BufferedRandom seek and tell

BufferedRandom adds seek/tell on top of the read+write buffers. Before seeking, any pending write buffer is flushed and the read buffer is discarded, since the new position may make buffered bytes irrelevant.

// CPython: Modules/_io/bufferedio.c:1840 buffered_seek
if (_bufferedwriter_flush_locked(self) < 0)
goto end;
_bufferedreader_reset_buf(self);
res = PyObject_CallMethodObjArgs(self->raw, _PyIO_str_seek,
posobj, whenceobj, NULL);

buffered_tell must account for bytes already read from the raw stream but not yet consumed by the caller (they are "pre-buffered"), so it subtracts the unconsumed read-ahead from the raw stream's position.

// CPython: Modules/_io/bufferedio.c:1790 buffered_tell
raw_pos = _PyIO_str_tell(self->raw);
...
return raw_pos - READAHEAD(self);

Lock-based thread safety

Every public method acquires self->lock (a PyThread_type_lock) before mutating buffer state. The pattern is consistent: lock on entry, unlock on every exit path including errors.

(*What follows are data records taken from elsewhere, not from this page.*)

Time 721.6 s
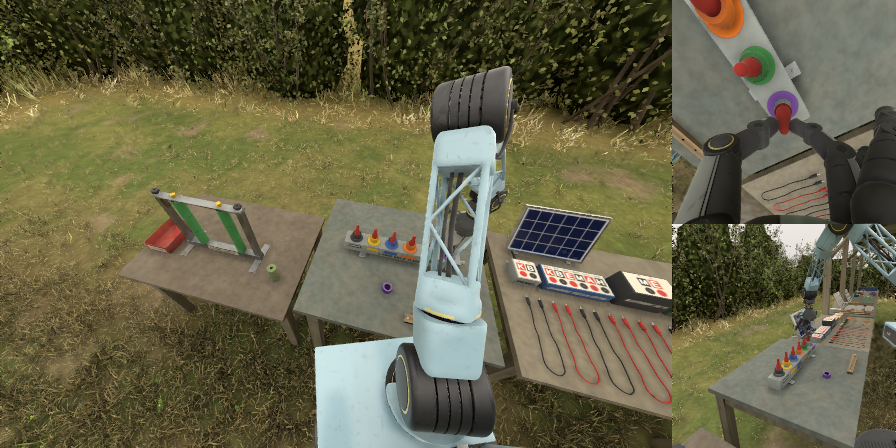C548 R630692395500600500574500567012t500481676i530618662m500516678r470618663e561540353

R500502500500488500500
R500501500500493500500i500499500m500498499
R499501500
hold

// CPython: Modules/_io/bufferedio.c:1063 bufferedreader_read
ENTER_BUFFERED(self)
res = _bufferedreader_read_generic(self, n);
LEAVE_BUFFERED(self)

ENTER_BUFFERED calls PyThread_acquire_lock and sets self->owner to the current thread id. Recursive calls from the same thread detect the owner match and skip the acquire, making the methods re-entrant for internal use.

gopy notes

Status: not yet ported.

Planned package path: module/io/.

The buffer can be a []byte slice with two integer cursors. _bufferedwriter_flush_locked translates directly to a loop calling the raw stream's Write method. The lock wraps a sync.Mutex; the owner-thread re-entrancy trick is reproducible with a goroutine-id field. BufferedRandom composes reader and writer state into one struct, mirroring the C buffered union. Seek and tell require the raw stream to implement io.Seeker. The 8 KiB default buffer size is a constant in CPython and should be preserved for compatibility with code that inspects buffer_size.